Esta curta nota constitui um breve resumo de alguns aspetos que merecem destaque, do ponto de vista dos desvios face ao regime geral das sociedades anónimas. Os objetivos do legislador, expressos no preâmbulo do diploma, são a promoção “do investimento e de dinamização do mercado imobiliário, em particular do mercado de arrendamento” e também a dinamização do mercado de capitais, dados os requisitos menos apertados de admissão das suas ações à negociação.

Desde logo, as SIGI devem observar a forma de sociedade anónima (cfr. art. 3º, alínea a) do diploma em análise), e podem constituir-se “ex novo” ou resultar de alteração dos estatutos de sociedade anónima já existente (e também de conversão de organismo de investimento imobiliário sob forma societária), desde que cumpram os requisitos legais do referido diploma (cfr. respetivos arts. 5º e 6º), cuja conversão produzirá efeitos no primeiro dia do período de tributação subsequente à data do registo das alterações ao contrato de sociedade.

O modelo de fiscalização é obrigatoriamente o previsto na alínea b) do art. 413º do Código das Sociedades Comerciais (adiante “CSC”), ou seja, constituído por um conselho fiscal, e um revisor oficial de contas (ou uma sociedade revisora oficial de contas) que não seja membro daquele órgão. Tal significa também que a modalidade de estrutura da administração é a de conselho de administração (art. 278º, n.º 1 a) do CSC).

O capital social mínimo é de €5.000.000, que deve estar integralmente subscrito e realizado (ainda que não necessariamente em dinheiro, podendo ser em espécie), e ser representado por ações ordinárias, devendo a totalidade das ações representativas do capital social das SIGI ser admitidas à negociação em mercado regulamentado ou selecionadas para negociação em sistema de negociação multilateral situado ou a funcionar em Portugal ou noutro Estado membro da União Europeia ou do Espaço Económico Europeu, no prazo de um ano a contar do registo comercial da constituição ou da data da produção de efeitos das alterações estatutárias.

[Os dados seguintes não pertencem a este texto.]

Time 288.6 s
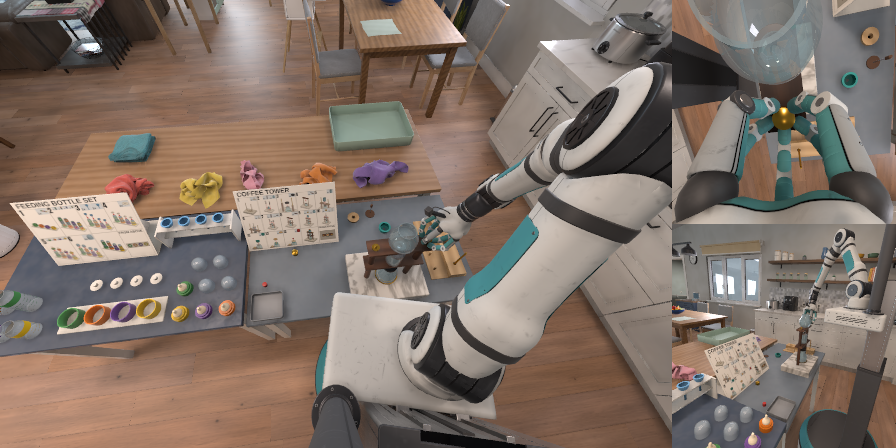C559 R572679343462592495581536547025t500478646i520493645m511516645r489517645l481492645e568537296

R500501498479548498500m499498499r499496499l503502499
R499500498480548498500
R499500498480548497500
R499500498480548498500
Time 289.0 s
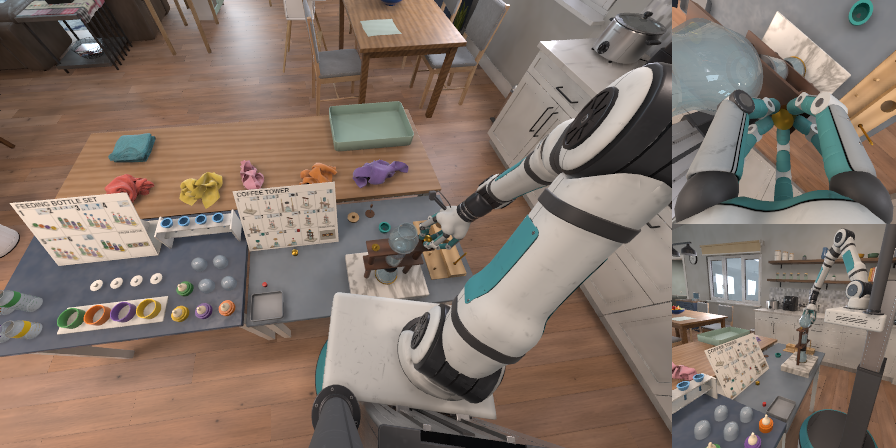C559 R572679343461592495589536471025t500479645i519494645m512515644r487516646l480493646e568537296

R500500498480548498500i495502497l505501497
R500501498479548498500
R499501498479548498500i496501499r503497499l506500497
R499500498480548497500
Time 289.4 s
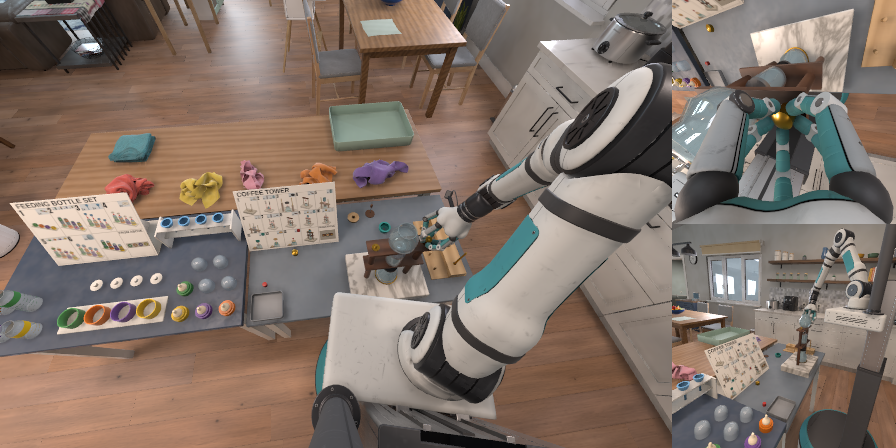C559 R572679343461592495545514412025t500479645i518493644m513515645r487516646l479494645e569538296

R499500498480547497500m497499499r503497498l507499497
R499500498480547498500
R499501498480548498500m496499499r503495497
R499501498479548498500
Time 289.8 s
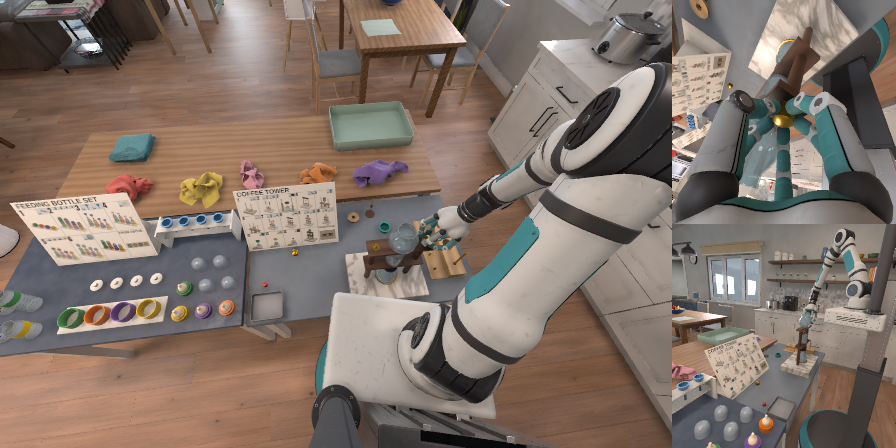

O objeto social das SIGI é, essencialmente, a aquisição de direitos reais sobre imóveis (de propriedade, de superfície ou “outros de conteúdo equivalente”) para arrendamento ou para outras formas de exploração económica, designadamente “o desenvolvimento de projetos de construção e de reabilitação de imóveis” e / ou a sua “afetação à utilização de loja ou espaço em centro comercial, ou utilização de espaço em escritórios” (cfr. art. 7º).

O património das SIGi está sujeito a determinados limites quanto à composição dos seus ativos, estabelecidos no art. 8º do citado diploma. Todavia, apesar de se mencionar que tais limites são requisitos que devem ser “cumpridos” pelas SIGI, o que induz a que os mesmos se devam verificar para efeitos da consideração destas entidades como tais (art. 3º, alínea d) do mencionado diploma), o art. 8º, n.º 2 estabelece-se a obrigatoriedade dos mesmos se verificarem apenas a partir do segundo ano após a constituição (ou alteração, numa interpretação extensiva) das SIGI.

As SIGI estão obrigadas à distribuição de dividendos, nas percentagens estabelecidas no art. 10º: (i) 90% dos lucros do exercício que resultem do pagamento de dividendos e rendimentos de ações ou de unidades de participação distribuídos por outras SIGI participadas ou de organismos de investimento imobiliário e fundos de investimento imobiliário; (ii) 75% dos restantes lucros do exercício distribuíveis.

Este regime não é aplicável às reservas e resultados transitados da sociedade convertida em SIGI, existentes à data de registo das alterações ao contrato de sociedade.

A reserva legal não pode exceder 20% do capital social, não sendo permitida a constituição de outras reservas indisponíveis (não sendo totalmente claro qual o regime a aplicar a realidades que ficam, nos termos do CSC, sujeitas ao regime da reserva legal, como sejam as descritas no n.º 2 do art. 295º do CSC, nomeadamente ágios obtidos na emissão de ações e outros equivalentes).

Os membros dos órgãos de administração e de fiscalização respondem perante os acionistas (nos termos gerais da responsabilidade civil) por prejuízos que lhes sejam causados diretamente em resultado da perda da qualidade de SIGI.